Q. Our landlord and his wife are very very nice people. They helped us a lot and I don't want to make anyone mad. She is always coming down to my place, for hours, like anywhere between 5-8 hours each time she comes down. Their 5 year old son is a huge brat. They used to live in my house before we moved in and act like they still live here. I am dreading them now.
A. You MUST say something at some point, and sooner rather than later. I would have gone off my head by now if someone spends so much time at my house. If you don't say anything it will begin to affect the quality of your life badly because you will find yourself with less and less time, and less and less resources, for your own family. Pointless complaining in silence, or quietly. Nothing will ever happen because you are simply reinforcing the behaviour each day with your silence. Hence you will continue to get more of the same.
First thing to do next time they come round, within an hour of them being there, is to sit them down and say something like this. "I really value you both as my neighbour. You are lovely people and we have shared some great times together. But I am beginning to feel a little stressed with life at present because I am finding that I do not have enough time to do the important things for my family, and in the house, at the moment because of your long visits. I am feeling very anxious about it as it is beginning to make me feel irritable. So, can I ask you a small favour, which will help us spend more quality time together? When you do come to visit, I can only spend an hour with you, maybe two on a good day. But I cannot have you round for so long anymore. Otherwise, if this continues, I will be only able to see you occasionally on a weekend. It means that when we meet up, I have the time for you then. I hope you understand that and thanks for your support as a friend."

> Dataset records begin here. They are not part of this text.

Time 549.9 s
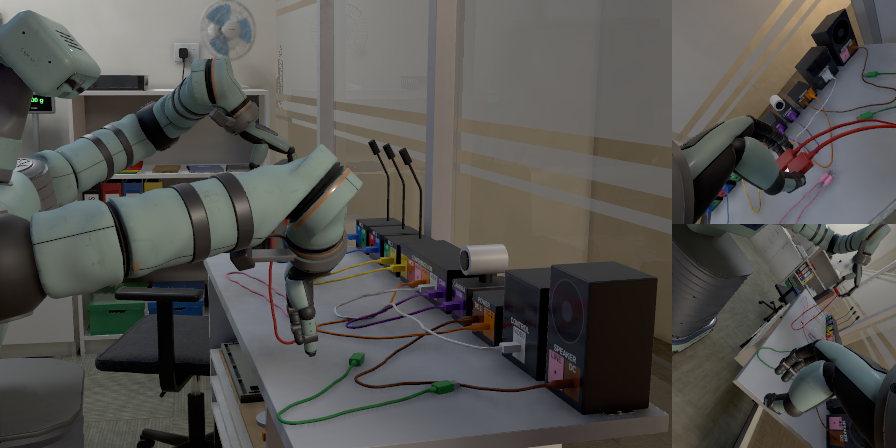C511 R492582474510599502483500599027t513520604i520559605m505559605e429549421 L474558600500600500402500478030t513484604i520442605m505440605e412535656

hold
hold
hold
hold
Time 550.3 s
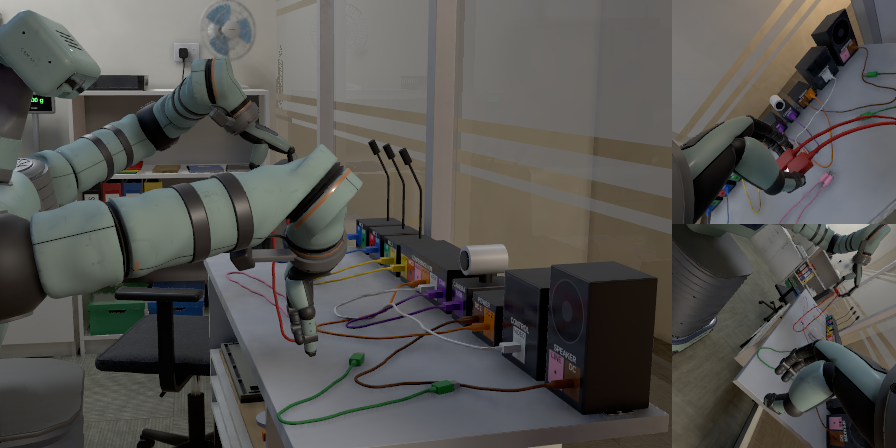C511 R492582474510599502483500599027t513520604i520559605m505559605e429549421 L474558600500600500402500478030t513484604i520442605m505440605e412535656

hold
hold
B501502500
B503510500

If they still insist on doing coming round to suit themselves, just don't open your door a few times when they come round. Pretend you're not there and then only have them in when you're ready to do so. After an hour, say you have to get ready as you're going out and can you see them another day and physically say goodbye at the door to them. My guess is that you are so used to each other, or you feel obligated for their kindness, and also because they are your landlord, you feel afraid to tell them how you feel. But if they don't know how you feel, and you are getting stressed, they cannot act any differently. It is always best to be honest, and FIRM, with people otherwise you simply get more of what you don't want as they will keep doing what makes them happy, regardless of its effect on you.
You are entitled to the life you want, and your privacy too, not what others impose upon you. Bite the bullet with this one, now!
Elaine Sihera (Ms CYPRAH)
Emotional Health Consultant
"Respect and love begin with the self. If we have none, how can we give away any?"